Avant-propos


Deux semaines avant de mourir en août 2015, Oliver Sacks a décrit le contenu du Fleuve de la conscience, dernier ouvrage qu’il prévoyait de publier, et nous a chargés tous les trois de veiller à ce que ce livre paraisse.

L’un des nombreux catalyseurs de cette publication consistait dans l’invitation à participer à la série d’entretiens télévisés intitulée A Glorious Accident qu’un producteur néerlandais lui avait adressée en 1991. Le dernier jour de tournage, six scientifiques – le physicien Freeman Dyson, le biologiste Rupert Sheldrake, le paléontologue Stephen Jay Gould, l’historien des sciences Stephen Toulmin, le philosophe Daniel Dennett et le docteur Sacks – se réunirent autour d’une table pour débattre de quelques-unes des questions les plus importantes que les chercheurs se posent : l’origine de la vie, la signification de l’évolution, la nature de la conscience. Au cours de la discussion animée qui s’ensuivit, une chose au moins fut claire : Sacks pouvait naviguer aisément dans tous les champs de savoir concernés. Sa compréhension de la science ne se limitant pas aux neurosciences ou à la médecine, les problématiques, les idées et les questions propres à n’importe quelle discipline scientifique l’enthousiasmaient. Cette vaste expertise doublée de passion imprègne la perspective de ce recueil d’articles dans lequel il interroge la nature non seulement de l’humaine expérience, mais de chaque forme de vie (qu’elle soit animale ou végétale).
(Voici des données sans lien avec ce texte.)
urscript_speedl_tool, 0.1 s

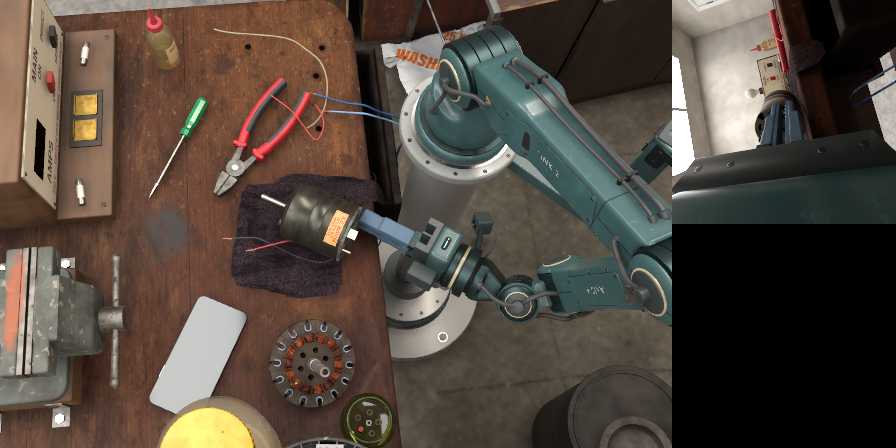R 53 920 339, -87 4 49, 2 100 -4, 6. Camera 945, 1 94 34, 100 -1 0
Dans Le Fleuve de la conscience, Oliver Sacks s’intéresse à la fois à l’évolution, à la botanique, à la chimie, à la médecine, aux neurosciences et aux arts tout en faisant appel à ses grands héros scientifiques – avant tout Darwin, Freud et William James. Après avoir d’abord constamment recherché la compagnie de ces écrivains si créatifs dès le plus jeune âge, il avait continué ensuite à longuement converser avec eux dans la majeure partie de son œuvre. Comme Darwin, c’était un observateur perspicace qui adorait collecter des exemples très souvent issus de l’abondante correspondance qu’il entretenait avec des patients et des confrères ; comme Freud, il s’efforçait de cerner le comportement humain dans ce qu’il a de plus énigmatique ; et, comme James, même lorsqu’il traite d’un sujet aussi théorique que ceux qu’il aborde dans ses explorations du temps, de la mémoire et de la créativité, son attention reste toujours focalisée sur la spécificité de l’expérience vécue.

Le docteur Sacks a souhaité dédier ce livre à Robert Silvers, mentor, ami de plus de trente ans et directeur de la New York Review of Books, revue où plusieurs des textes ici regroupés furent pour la première fois publiés.